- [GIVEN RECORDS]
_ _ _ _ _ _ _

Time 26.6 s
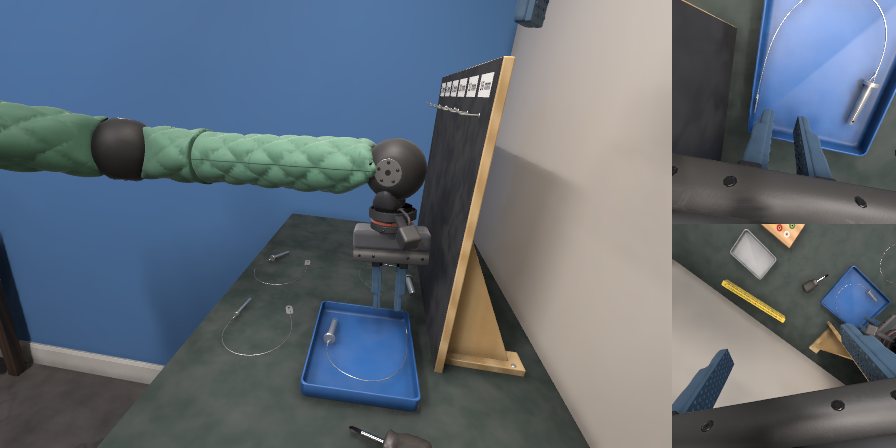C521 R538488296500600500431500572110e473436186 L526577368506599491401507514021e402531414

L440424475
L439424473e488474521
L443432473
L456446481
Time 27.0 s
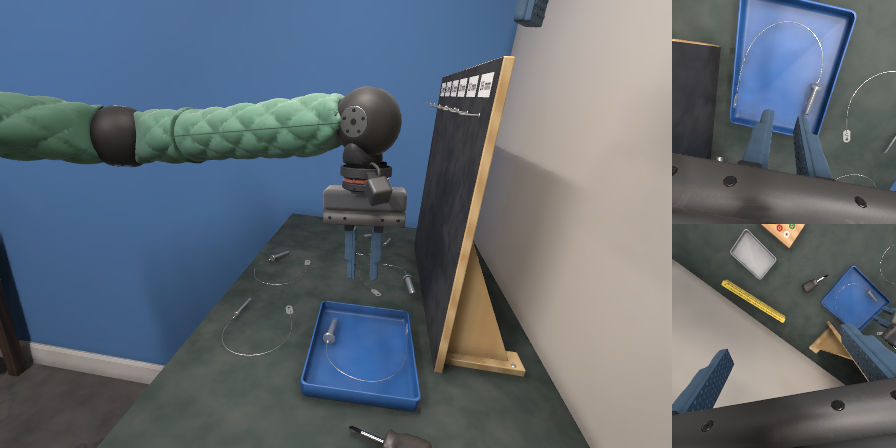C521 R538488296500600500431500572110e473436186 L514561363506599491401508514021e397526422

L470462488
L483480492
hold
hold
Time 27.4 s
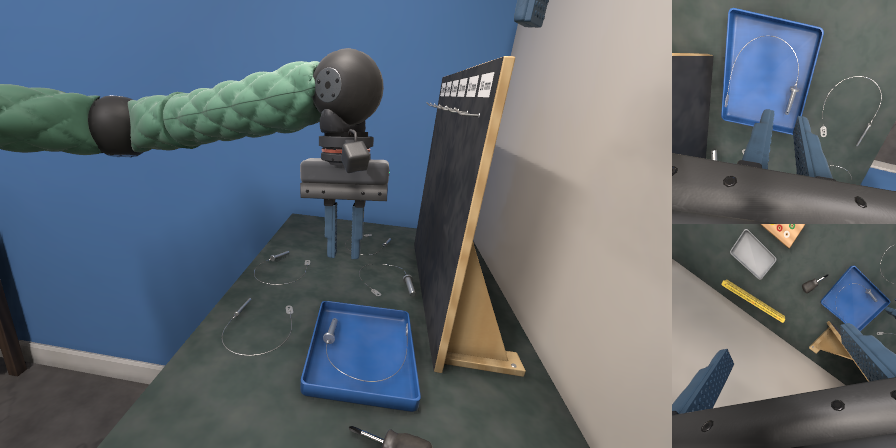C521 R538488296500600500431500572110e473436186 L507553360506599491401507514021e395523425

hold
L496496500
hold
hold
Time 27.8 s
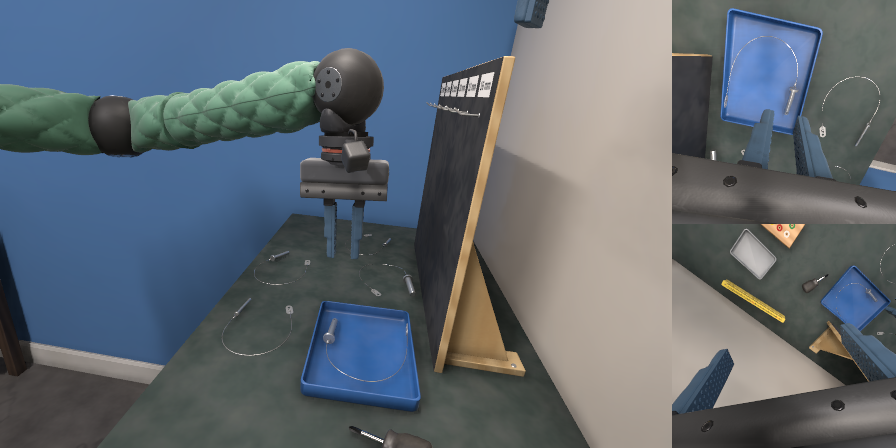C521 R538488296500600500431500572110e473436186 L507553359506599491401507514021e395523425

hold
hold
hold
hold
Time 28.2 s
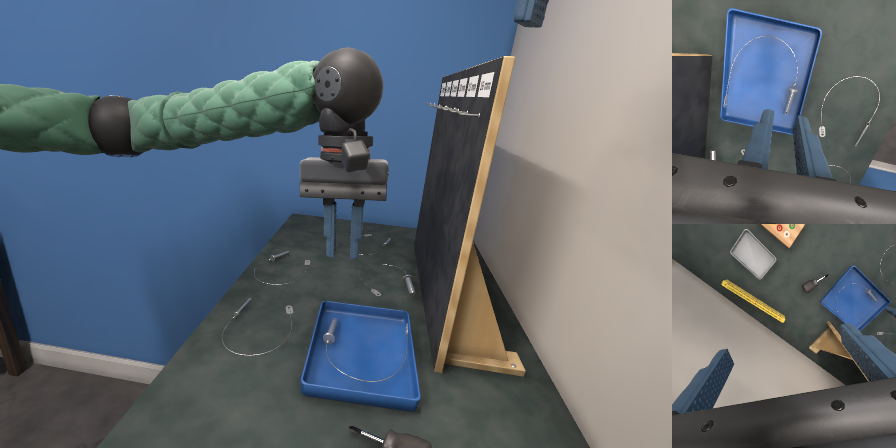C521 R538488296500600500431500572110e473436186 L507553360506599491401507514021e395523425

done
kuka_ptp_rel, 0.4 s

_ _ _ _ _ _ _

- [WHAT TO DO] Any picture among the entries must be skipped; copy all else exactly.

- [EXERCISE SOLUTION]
Time 26.6 s
C521 R538488296500600500431500572110e473436186 L526577368506599491401507514021e402531414

L440424475
L439424473e488474521
L443432473
L456446481
Time 27.0 s
C521 R538488296500600500431500572110e473436186 L514561363506599491401508514021e397526422

L470462488
L483480492
hold
hold
Time 27.4 s
C521 R538488296500600500431500572110e473436186 L507553360506599491401507514021e395523425

hold
L496496500
hold
hold
Time 27.8 s
C521 R538488296500600500431500572110e473436186 L507553359506599491401507514021e395523425

hold
hold
hold
hold
Time 28.2 s
C521 R538488296500600500431500572110e473436186 L507553360506599491401507514021e395523425

done
kuka_ptp_rel, 0.4 s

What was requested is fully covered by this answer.